Maryland’s New Laws Went into Effect on October 1, 2016On October 1, 2016, there were 35 new laws in Maryland that went into effect. There are now tougher laws for underage drinking, equal pay for equal work, freedom of speech for student journalists, and Noah’s Law, which requires the use of an Ignition Interlock system when a person has been convicted of a DUI with a BAC of .08 or higher.

Some of the new laws could impact our family law clients, too. We wanted you to be aware of those changes, in case they could play any part in your current or upcoming legal affairs.
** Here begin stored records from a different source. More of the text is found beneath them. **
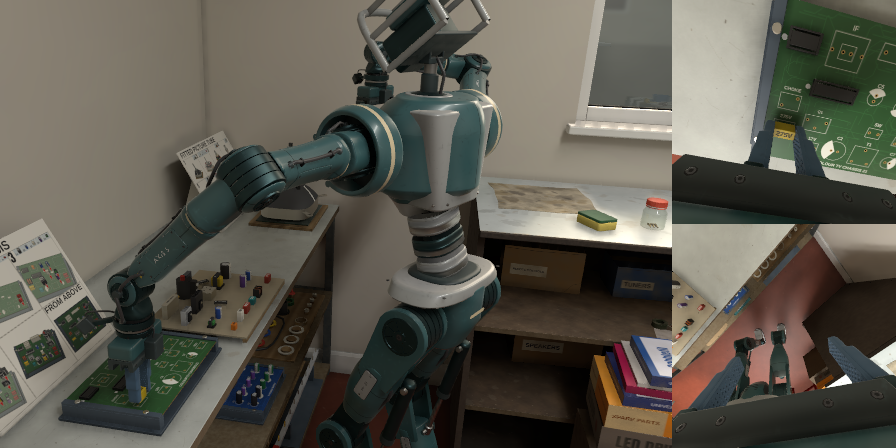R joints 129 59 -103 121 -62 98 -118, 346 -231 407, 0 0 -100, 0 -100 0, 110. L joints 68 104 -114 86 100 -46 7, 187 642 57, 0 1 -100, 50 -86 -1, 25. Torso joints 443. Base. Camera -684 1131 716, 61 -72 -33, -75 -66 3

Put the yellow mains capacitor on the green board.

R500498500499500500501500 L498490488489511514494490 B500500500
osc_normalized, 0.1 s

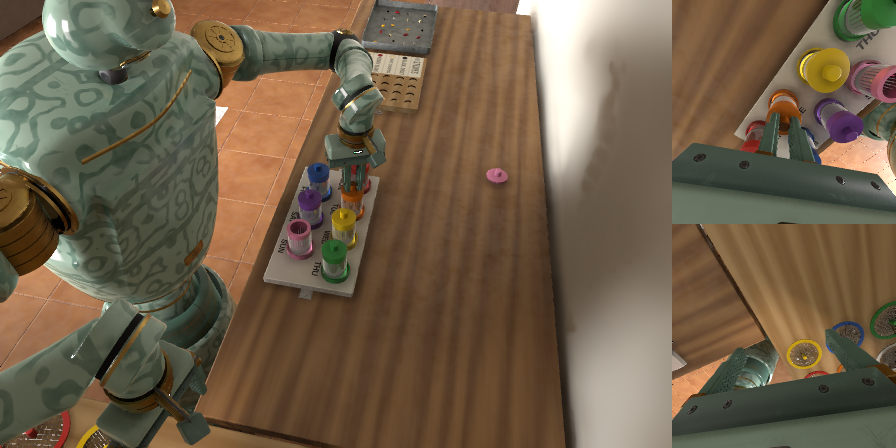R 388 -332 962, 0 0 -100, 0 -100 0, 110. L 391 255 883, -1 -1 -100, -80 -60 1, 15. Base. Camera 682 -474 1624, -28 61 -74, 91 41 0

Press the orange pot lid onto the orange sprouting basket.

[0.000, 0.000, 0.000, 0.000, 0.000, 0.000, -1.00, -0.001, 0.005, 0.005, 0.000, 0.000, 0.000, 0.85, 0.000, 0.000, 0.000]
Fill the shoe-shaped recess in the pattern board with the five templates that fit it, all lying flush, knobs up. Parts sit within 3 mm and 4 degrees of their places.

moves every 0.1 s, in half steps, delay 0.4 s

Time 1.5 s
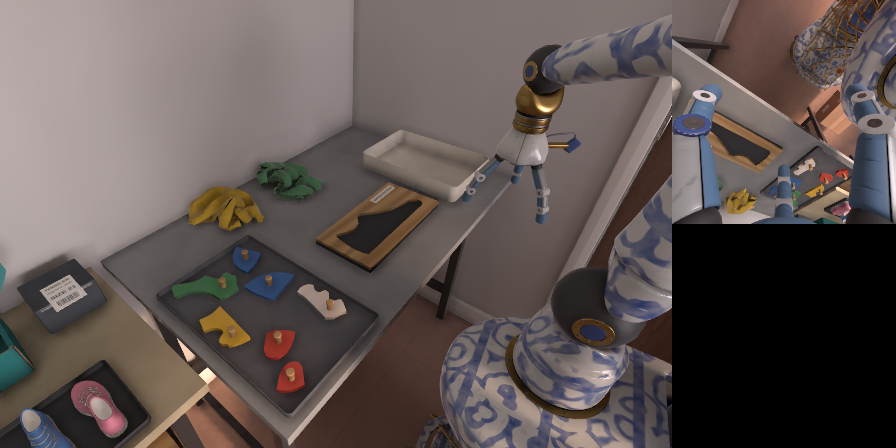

  • Divorce-Corroboration of Testimony (SB359, HB274): Under the new law, a court may enter a decree of divorce on behalf of Spouse A without the corroboration of a witness. It also “repeal
    [s] a provision specifying that, in a suit for absolute divorce on the grounds of voluntary separation, a separation agreement is full corroboration of the plaintiff’s testimony that the separation was voluntary under specified circumstances.”
  • CINA, Guardianship, Adoption, Custody, and Visitation – Disability of Parent, Guardian, Custodian, or Party (SB765): In cases where parents are either blind or disabled, their disability cannot discredit their ability to be a parent unless the effects of their disability on the child prove to not be in their best interest.
  • Child Abuse and Neglect – Failure to Report (SB310, HB245): This new law compels “Anyone involved in an investigation of child abuse or neglect must report suspicions of another individual knowingly failing to report child abuse to the appropriate board, agency, institution or facility.”
  • Stalking (SB278/HB155): This new law defines stalking as not just inciting fears or threats, but also causing emotional distress.
  • Pretrial Release – Prior Crimes (SB603): A District Court commissioner is “Prohibit[ed]… from authorizing the pretrial release of a defendant charged with a crime of violence if the defendant has previously been convicted of a specified crime; and… from authorizing release of a defendant charged with a specified crime if the defendant has previously been convicted of a crime of violence.” This new law will almost certainly apply to people who are charged with acts of domestic violence, if they have been previously convicted of another act of violence.

These are just the highlights of a few of the new laws that went into effect this month. If you live in the Annapolis area and you are dealing with a family law dispute or other legal matter, the experienced family law team at Cynthia H. Clark & Associates, LLC is here to help you and your family move beyond conflict and get on with your lives.

At the Annapolis law firm of Cynthia H. Clark & Associates, LLC, we like to make sure that our clients are kept abreast of the changes in Maryland law that might affect them when they are involved in divorce or other family law cases. We are here to make sure that your rights are protected, and to provide sound legal advice based on the specific facts of your case. Please call us at 410.921.2422 or fill out our contact form to schedule a consultation today.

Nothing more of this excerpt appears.